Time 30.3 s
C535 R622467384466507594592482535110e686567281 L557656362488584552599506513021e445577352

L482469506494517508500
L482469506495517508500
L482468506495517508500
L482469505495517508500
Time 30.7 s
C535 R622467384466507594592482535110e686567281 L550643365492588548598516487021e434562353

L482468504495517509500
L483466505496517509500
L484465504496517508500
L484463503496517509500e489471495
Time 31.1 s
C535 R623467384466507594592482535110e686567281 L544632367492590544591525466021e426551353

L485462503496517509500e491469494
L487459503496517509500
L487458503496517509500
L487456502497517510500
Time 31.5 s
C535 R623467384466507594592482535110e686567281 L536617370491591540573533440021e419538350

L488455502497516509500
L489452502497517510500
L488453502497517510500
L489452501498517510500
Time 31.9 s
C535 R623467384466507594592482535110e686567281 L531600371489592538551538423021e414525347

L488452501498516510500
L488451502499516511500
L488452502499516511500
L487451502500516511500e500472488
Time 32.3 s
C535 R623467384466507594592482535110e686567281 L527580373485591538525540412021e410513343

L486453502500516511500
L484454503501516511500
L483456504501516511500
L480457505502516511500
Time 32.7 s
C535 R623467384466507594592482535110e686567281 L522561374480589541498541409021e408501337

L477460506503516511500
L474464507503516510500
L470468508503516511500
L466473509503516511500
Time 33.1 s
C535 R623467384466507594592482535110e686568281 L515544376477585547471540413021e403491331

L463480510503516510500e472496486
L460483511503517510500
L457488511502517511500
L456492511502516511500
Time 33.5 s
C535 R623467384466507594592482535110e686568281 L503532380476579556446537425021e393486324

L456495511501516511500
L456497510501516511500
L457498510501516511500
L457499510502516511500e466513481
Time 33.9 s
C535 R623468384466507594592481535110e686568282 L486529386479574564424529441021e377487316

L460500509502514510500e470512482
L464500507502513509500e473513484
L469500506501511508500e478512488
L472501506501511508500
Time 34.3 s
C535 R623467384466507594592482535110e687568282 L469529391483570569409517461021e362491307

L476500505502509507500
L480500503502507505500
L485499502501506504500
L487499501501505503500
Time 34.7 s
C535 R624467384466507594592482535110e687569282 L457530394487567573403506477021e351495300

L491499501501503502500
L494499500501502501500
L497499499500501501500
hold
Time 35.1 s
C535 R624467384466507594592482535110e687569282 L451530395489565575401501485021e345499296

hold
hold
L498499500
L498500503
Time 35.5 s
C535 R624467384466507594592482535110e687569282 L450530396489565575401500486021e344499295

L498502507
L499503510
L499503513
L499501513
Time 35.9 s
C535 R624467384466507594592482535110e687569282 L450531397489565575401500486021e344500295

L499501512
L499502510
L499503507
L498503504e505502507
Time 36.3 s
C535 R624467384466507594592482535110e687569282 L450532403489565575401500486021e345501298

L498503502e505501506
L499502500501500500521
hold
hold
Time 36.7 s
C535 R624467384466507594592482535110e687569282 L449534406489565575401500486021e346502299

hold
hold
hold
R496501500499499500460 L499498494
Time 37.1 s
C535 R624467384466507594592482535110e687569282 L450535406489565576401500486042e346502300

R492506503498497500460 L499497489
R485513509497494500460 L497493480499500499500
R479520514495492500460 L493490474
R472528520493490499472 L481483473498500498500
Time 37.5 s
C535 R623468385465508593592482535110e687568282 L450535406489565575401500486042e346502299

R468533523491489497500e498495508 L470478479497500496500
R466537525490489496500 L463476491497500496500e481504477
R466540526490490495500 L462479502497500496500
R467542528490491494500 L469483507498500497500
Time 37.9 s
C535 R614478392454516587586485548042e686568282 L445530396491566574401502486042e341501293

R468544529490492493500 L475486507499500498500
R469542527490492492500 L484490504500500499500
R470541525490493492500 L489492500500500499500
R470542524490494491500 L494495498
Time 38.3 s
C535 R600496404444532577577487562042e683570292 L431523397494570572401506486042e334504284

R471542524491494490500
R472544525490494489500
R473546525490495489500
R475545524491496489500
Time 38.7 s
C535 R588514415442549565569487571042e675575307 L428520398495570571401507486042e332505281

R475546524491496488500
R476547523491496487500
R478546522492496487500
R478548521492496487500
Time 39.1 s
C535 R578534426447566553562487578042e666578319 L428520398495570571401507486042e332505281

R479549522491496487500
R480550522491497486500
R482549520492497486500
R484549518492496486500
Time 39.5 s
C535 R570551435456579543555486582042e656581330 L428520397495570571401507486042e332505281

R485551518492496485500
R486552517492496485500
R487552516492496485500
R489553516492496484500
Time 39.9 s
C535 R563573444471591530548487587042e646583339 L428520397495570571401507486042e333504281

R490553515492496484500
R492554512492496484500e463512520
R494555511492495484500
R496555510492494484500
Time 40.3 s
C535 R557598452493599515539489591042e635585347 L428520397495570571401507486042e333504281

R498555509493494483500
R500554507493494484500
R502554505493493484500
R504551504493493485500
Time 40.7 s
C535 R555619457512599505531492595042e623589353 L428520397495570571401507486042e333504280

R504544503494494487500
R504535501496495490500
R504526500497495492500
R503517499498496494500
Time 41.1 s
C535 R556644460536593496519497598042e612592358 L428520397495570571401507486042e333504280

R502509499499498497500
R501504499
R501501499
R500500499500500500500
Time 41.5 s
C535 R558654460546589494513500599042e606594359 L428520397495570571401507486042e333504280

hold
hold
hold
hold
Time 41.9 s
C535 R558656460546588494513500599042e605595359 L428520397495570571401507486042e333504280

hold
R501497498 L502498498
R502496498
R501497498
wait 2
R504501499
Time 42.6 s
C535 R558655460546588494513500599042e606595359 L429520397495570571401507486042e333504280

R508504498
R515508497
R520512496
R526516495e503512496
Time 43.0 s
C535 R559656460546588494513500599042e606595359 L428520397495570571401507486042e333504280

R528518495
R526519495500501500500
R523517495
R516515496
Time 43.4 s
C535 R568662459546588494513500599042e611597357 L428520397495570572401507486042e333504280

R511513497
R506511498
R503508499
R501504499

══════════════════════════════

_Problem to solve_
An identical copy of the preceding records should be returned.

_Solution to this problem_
Time 30.3 s
C535 R622467384466507594592482535110e686567281 L557656362488584552599506513021e445577352

L482469506494517508500
L482469506495517508500
L482468506495517508500
L482469505495517508500
Time 30.7 s
C535 R622467384466507594592482535110e686567281 L550643365492588548598516487021e434562353

L482468504495517509500
L483466505496517509500
L484465504496517508500
L484463503496517509500e489471495
Time 31.1 s
C535 R623467384466507594592482535110e686567281 L544632367492590544591525466021e426551353

L485462503496517509500e491469494
L487459503496517509500
L487458503496517509500
L487456502497517510500
Time 31.5 s
C535 R623467384466507594592482535110e686567281 L536617370491591540573533440021e419538350

L488455502497516509500
L489452502497517510500
L488453502497517510500
L489452501498517510500
Time 31.9 s
C535 R623467384466507594592482535110e686567281 L531600371489592538551538423021e414525347

L488452501498516510500
L488451502499516511500
L488452502499516511500
L487451502500516511500e500472488
Time 32.3 s
C535 R623467384466507594592482535110e686567281 L527580373485591538525540412021e410513343

L486453502500516511500
L484454503501516511500
L483456504501516511500
L480457505502516511500
Time 32.7 s
C535 R623467384466507594592482535110e686567281 L522561374480589541498541409021e408501337

L477460506503516511500
L474464507503516510500
L470468508503516511500
L466473509503516511500
Time 33.1 s
C535 R623467384466507594592482535110e686568281 L515544376477585547471540413021e403491331

L463480510503516510500e472496486
L460483511503517510500
L457488511502517511500
L456492511502516511500
Time 33.5 s
C535 R623467384466507594592482535110e686568281 L503532380476579556446537425021e393486324

L456495511501516511500
L456497510501516511500
L457498510501516511500
L457499510502516511500e466513481
Time 33.9 s
C535 R623468384466507594592481535110e686568282 L486529386479574564424529441021e377487316

L460500509502514510500e470512482
L464500507502513509500e473513484
L469500506501511508500e478512488
L472501506501511508500
Time 34.3 s
C535 R623467384466507594592482535110e687568282 L469529391483570569409517461021e362491307

L476500505502509507500
L480500503502507505500
L485499502501506504500
L487499501501505503500
Time 34.7 s
C535 R624467384466507594592482535110e687569282 L457530394487567573403506477021e351495300

L491499501501503502500
L494499500501502501500
L497499499500501501500
hold
Time 35.1 s
C535 R624467384466507594592482535110e687569282 L451530395489565575401501485021e345499296

hold
hold
L498499500
L498500503
Time 35.5 s
C535 R624467384466507594592482535110e687569282 L450530396489565575401500486021e344499295

L498502507
L499503510
L499503513
L499501513
Time 35.9 s
C535 R624467384466507594592482535110e687569282 L450531397489565575401500486021e344500295

L499501512
L499502510
L499503507
L498503504e505502507
Time 36.3 s
C535 R624467384466507594592482535110e687569282 L450532403489565575401500486021e345501298

L498503502e505501506
L499502500501500500521
hold
hold
Time 36.7 s
C535 R624467384466507594592482535110e687569282 L449534406489565575401500486021e346502299

hold
hold
hold
R496501500499499500460 L499498494
Time 37.1 s
C535 R624467384466507594592482535110e687569282 L450535406489565576401500486042e346502300

R492506503498497500460 L499497489
R485513509497494500460 L497493480499500499500
R479520514495492500460 L493490474
R472528520493490499472 L481483473498500498500
Time 37.5 s
C535 R623468385465508593592482535110e687568282 L450535406489565575401500486042e346502299

R468533523491489497500e498495508 L470478479497500496500
R466537525490489496500 L463476491497500496500e481504477
R466540526490490495500 L462479502497500496500
R467542528490491494500 L469483507498500497500
Time 37.9 s
C535 R614478392454516587586485548042e686568282 L445530396491566574401502486042e341501293

R468544529490492493500 L475486507499500498500
R469542527490492492500 L484490504500500499500
R470541525490493492500 L489492500500500499500
R470542524490494491500 L494495498
Time 38.3 s
C535 R600496404444532577577487562042e683570292 L431523397494570572401506486042e334504284

R471542524491494490500
R472544525490494489500
R473546525490495489500
R475545524491496489500
Time 38.7 s
C535 R588514415442549565569487571042e675575307 L428520398495570571401507486042e332505281

R475546524491496488500
R476547523491496487500
R478546522492496487500
R478548521492496487500
Time 39.1 s
C535 R578534426447566553562487578042e666578319 L428520398495570571401507486042e332505281

R479549522491496487500
R480550522491497486500
R482549520492497486500
R484549518492496486500
Time 39.5 s
C535 R570551435456579543555486582042e656581330 L428520397495570571401507486042e332505281

R485551518492496485500
R486552517492496485500
R487552516492496485500
R489553516492496484500
Time 39.9 s
C535 R563573444471591530548487587042e646583339 L428520397495570571401507486042e333504281

R490553515492496484500
R492554512492496484500e463512520
R494555511492495484500
R496555510492494484500
Time 40.3 s
C535 R557598452493599515539489591042e635585347 L428520397495570571401507486042e333504281

R498555509493494483500
R500554507493494484500
R502554505493493484500
R504551504493493485500
Time 40.7 s
C535 R555619457512599505531492595042e623589353 L428520397495570571401507486042e333504280

R504544503494494487500
R504535501496495490500
R504526500497495492500
R503517499498496494500
Time 41.1 s
C535 R556644460536593496519497598042e612592358 L428520397495570571401507486042e333504280

R502509499499498497500
R501504499
R501501499
R500500499500500500500
Time 41.5 s
C535 R558654460546589494513500599042e606594359 L428520397495570571401507486042e333504280

hold
hold
hold
hold
Time 41.9 s
C535 R558656460546588494513500599042e605595359 L428520397495570571401507486042e333504280

hold
R501497498 L502498498
R502496498
R501497498
wait 2
R504501499
Time 42.6 s
C535 R558655460546588494513500599042e606595359 L429520397495570571401507486042e333504280

R508504498
R515508497
R520512496
R526516495e503512496
Time 43.0 s
C535 R559656460546588494513500599042e606595359 L428520397495570571401507486042e333504280

R528518495
R526519495500501500500
R523517495
R516515496
Time 43.4 s
C535 R568662459546588494513500599042e611597357 L428520397495570572401507486042e333504280

R511513497
R506511498
R503508499
R501504499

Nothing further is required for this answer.